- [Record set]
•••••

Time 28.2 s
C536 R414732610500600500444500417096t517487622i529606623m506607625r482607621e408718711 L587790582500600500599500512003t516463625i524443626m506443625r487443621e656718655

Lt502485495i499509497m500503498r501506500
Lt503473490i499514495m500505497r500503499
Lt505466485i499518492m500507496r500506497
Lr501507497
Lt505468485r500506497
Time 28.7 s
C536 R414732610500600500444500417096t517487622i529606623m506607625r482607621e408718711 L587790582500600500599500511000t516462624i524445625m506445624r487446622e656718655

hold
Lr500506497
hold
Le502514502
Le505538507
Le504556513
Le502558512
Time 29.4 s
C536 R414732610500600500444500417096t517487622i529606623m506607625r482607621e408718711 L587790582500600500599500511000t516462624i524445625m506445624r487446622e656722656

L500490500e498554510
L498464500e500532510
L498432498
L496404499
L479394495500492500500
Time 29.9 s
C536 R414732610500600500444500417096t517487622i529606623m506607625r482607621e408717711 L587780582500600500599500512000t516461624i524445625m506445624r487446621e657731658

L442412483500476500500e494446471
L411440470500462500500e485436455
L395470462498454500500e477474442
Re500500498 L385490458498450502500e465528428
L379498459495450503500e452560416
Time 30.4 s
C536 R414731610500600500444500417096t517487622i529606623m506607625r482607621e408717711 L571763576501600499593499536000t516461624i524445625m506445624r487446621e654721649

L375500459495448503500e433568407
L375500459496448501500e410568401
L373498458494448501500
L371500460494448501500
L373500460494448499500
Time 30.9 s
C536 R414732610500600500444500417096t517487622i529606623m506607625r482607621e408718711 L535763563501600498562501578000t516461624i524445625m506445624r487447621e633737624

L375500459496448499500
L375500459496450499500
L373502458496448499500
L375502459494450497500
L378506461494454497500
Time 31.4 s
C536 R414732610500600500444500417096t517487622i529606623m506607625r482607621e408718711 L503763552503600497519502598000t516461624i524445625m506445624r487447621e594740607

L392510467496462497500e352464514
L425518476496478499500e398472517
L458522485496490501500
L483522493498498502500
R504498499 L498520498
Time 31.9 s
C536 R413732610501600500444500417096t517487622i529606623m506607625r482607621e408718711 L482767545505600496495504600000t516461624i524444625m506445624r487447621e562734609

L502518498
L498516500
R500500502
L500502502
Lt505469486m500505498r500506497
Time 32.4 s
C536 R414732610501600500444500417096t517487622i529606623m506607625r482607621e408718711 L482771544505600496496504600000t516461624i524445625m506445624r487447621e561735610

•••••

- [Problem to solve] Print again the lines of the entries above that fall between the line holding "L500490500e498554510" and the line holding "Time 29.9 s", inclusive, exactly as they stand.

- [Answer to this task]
L500490500e498554510
L498464500e500532510
L498432498
L496404499
L479394495500492500500
Time 29.9 s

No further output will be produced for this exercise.